Note that the project is kindly sponsored by NVIDIA AI Lab and Ministry of Science and Technology (MOST) AI grants.
With the advance of social media (e.g., Flickr, Instagram, etc.) and capture devices, the volume of user-contributed photos has increased dramatically. So do the very fast-growing online videos with diverse purposes for lecturing, experience sharing, commenting, guides, etc. Among them, knowledge-related videos (i.e., Discovery, History, etc.), how-to videos (e.g., Howcast, wikiHow, etc.), online courses (e.g., courser, udacity, EdX, etc.) are all freely available knowledge sources.

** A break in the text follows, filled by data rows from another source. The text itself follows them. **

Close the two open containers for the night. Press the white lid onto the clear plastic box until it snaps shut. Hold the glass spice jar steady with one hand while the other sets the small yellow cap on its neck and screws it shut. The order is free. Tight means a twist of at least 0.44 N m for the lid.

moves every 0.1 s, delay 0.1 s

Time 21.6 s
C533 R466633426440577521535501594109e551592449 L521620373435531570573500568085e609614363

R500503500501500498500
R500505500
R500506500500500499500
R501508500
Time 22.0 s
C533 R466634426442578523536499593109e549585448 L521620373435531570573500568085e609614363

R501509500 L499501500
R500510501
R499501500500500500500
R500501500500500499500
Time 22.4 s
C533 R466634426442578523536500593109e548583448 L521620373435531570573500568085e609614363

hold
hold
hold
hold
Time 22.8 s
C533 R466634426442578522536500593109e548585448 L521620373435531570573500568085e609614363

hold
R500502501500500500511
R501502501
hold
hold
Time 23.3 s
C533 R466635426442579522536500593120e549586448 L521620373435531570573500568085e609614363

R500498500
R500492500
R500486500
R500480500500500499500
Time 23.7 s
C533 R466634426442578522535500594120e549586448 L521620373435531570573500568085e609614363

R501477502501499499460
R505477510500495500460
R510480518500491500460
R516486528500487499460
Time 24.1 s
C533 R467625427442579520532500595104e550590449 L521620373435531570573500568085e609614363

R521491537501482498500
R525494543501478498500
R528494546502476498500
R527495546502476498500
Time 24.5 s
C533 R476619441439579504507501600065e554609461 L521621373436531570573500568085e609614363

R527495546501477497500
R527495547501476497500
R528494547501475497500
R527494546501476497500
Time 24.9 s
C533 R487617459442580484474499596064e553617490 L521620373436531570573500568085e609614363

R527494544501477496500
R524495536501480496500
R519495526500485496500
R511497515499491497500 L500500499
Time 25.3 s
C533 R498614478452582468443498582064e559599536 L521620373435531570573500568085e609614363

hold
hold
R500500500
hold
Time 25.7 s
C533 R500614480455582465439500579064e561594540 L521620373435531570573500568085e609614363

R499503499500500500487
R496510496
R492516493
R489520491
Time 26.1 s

Though seeing huge progresses in deep-learning-based image/video search and semantic understanding in recent years, such techniques can only match visually similar instances or represent the low-level signals in pre-defined labels. It is still far from human’s cognitive capabilities – to comprehend, organize, and memory the very large-scale visual contents and then infer and reason for answers and intensions.
In this multi-year project – DeepTutor, by leveraging very large-scale and diverse data streams (e.g., speech, video, image, text, geo-locations, etc.), we aim to investigate advanced deep learning algorithms and intelligent human-computer interfaces (HCI) for enabling the brand-new and proactive question and answering (QA) platform. Besides plain QA in a passive manner, DeepTuor will proactively question and answer in a self-taught and reinforcement manner and further lead the role as a tutor to guide and raise the questions for the users (students). We need to investigate scalable and in-depth learning algorithms for inference from the multi-modal and noisy data streams. In a novel and unique aspect, we will devise brand-new HCI techniques for enabling two-way interactions – QA and tutoring. DeepTutor will automatically generate questions for users to practice and then explain; for example, asking “what is the nearest planet to earth” after parsing a Discovery video. DeepTutor will also leverage the how-to videos to answer and further guide the users in the new augmented-reality (AR) environment, e.g., how to fix a flat bike tire. We will investigate deep reinforcement learning in the new tangible interfaces and present the answers and tutoring actionable steps in quality and AR manner.
QA system is the advanced technique to serve numerous high-value applications in e-commerce, customer support, education, manufacturing, healthcare, etc. Current solutions are restricted to text only. There are hugely and freely available online data in terms of images, videos, comments, geo-locations, etc., which are never exploited. Beyond that, we aim for taking the questions in images or videos. For example, a picture as a query on how to operate the new appliance and a golf swing video to inquire the QA system on how to adjust the swing posture.
Seeing the progresses in deep learning methods in text-based QA systems, it is still very challenging in exploiting these rich and multimodal data streams. Effective semantic understating is required. Furthermore, we need to memorize and inference among cross-modal and high-dimensional data streams. Such scalable, multimodal, and end-to-end deep learning QA systems are vital but still missing. During the development for this essential research problem, we shall contribute our curated benchmark data for the international research community.
The multi-year project is collaboratively with Prof. Yung-Yu Chuang, Prof. Robin Bing-Yu Chen, and Prof. Hung-Yi Lee.